Sie stellte die Tasse auf den Abtropfständer. Klein, blau, abgeplatzt – und darüber eine kahle Wand in zerfetzten Lumpen und das goldene Monogramm eines anderen.

Semyon saß zu dem Zeitpunkt im Zimmer. Vor zwanzig Minuten, als seine Mutter gerade angefangen hatte, über Pasta zu reden, hatte er gesagt: „Mama, das reicht jetzt“, und war zum Computer gegangen. Er wusste, wie man seinen „Beschäftigt“-Status nicht nur im Messenger aktiviert.

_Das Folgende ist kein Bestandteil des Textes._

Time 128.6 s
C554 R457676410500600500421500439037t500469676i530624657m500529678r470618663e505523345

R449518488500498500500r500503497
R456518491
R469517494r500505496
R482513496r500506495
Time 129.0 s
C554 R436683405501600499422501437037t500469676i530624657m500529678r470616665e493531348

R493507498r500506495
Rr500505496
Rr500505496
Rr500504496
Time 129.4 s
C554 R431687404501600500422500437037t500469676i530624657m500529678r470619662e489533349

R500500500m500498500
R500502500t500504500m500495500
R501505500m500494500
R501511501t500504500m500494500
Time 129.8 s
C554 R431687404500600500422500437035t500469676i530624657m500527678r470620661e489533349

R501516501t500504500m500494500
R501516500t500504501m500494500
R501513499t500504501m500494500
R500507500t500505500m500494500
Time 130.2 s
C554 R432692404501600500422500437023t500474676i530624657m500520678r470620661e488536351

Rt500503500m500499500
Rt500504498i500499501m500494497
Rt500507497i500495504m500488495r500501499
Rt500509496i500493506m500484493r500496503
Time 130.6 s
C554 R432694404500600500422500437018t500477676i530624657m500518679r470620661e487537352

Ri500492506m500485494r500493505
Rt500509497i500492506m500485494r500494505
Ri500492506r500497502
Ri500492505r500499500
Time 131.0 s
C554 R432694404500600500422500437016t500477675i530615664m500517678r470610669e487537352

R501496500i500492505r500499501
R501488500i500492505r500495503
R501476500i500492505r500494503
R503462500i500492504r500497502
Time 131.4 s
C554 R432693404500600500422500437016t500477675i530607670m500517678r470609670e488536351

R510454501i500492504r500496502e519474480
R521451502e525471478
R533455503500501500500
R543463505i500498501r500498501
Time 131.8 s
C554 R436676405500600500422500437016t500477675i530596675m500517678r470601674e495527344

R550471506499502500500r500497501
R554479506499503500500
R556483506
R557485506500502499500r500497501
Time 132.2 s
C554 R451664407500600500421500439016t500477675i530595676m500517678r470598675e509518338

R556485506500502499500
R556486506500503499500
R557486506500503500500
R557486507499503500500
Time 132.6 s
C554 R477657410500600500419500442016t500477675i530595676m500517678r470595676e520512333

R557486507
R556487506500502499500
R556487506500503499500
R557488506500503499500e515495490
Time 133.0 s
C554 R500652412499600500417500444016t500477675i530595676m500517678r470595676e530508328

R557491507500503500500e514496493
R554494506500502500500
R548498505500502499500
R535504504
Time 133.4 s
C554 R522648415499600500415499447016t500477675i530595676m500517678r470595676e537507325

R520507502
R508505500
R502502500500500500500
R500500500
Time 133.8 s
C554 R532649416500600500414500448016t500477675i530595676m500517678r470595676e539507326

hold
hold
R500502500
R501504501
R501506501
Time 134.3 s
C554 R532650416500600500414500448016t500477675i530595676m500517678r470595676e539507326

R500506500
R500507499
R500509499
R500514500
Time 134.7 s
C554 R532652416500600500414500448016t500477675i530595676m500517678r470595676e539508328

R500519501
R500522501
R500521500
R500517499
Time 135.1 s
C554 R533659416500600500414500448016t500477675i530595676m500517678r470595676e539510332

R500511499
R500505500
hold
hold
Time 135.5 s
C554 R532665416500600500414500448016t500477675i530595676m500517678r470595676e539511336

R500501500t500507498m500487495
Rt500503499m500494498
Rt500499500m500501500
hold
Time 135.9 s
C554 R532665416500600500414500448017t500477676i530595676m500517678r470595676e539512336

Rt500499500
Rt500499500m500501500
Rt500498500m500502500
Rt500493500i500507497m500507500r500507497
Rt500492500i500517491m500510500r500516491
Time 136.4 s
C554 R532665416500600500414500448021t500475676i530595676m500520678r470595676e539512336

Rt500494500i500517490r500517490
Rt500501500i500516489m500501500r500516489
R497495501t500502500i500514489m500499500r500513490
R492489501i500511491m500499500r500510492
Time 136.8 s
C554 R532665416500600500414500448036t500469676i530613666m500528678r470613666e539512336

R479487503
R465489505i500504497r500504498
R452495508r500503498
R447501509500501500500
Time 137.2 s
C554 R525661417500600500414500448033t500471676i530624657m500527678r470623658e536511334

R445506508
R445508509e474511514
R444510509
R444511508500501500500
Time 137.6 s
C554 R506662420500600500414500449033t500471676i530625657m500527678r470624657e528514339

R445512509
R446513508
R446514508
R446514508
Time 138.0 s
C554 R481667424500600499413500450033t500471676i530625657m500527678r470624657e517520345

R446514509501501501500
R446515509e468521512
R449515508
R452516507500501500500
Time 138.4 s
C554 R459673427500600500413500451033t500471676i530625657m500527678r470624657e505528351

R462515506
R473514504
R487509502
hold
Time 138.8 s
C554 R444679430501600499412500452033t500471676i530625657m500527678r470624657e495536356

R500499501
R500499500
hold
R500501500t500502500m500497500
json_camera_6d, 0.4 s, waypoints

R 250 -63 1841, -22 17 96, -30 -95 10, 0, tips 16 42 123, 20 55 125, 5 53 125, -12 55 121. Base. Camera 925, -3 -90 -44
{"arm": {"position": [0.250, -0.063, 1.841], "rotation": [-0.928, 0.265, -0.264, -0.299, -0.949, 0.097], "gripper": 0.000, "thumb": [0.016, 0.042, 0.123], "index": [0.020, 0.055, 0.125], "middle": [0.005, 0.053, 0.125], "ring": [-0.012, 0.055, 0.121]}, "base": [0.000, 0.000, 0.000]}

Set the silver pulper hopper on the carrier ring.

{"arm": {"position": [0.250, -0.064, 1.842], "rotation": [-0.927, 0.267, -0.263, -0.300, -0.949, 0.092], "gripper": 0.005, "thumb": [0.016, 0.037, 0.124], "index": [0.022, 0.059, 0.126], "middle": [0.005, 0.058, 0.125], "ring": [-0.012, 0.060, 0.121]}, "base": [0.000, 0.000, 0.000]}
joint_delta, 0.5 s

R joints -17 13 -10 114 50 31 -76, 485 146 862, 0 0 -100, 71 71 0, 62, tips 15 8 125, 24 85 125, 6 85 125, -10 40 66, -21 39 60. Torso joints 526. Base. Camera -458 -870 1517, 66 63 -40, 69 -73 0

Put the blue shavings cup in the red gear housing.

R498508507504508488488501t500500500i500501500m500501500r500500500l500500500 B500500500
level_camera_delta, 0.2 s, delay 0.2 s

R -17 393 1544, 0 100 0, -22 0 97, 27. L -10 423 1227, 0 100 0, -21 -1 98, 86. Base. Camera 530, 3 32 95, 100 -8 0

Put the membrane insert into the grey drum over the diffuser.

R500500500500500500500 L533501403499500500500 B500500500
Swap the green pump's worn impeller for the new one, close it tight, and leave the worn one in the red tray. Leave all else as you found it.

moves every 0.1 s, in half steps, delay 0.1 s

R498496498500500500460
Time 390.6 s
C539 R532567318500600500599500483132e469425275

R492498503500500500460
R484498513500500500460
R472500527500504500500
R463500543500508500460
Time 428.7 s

« Syom », rief Lena leise.

Tapeten

„Was?“, antwortete er, ohne wegzugehen.

Mama sagt, das Haus gehört dir. Bitte komm her.

Stille. Dann das Knarren eines Stuhls, Schritte. Semyon erschien in der Küchentür, in einem T-Shirt, mit dem Gesichtsausdruck eines Mannes, der gerade von etwas Wichtigem abgelenkt war.

– Na, was ist denn schon wieder los mit euch?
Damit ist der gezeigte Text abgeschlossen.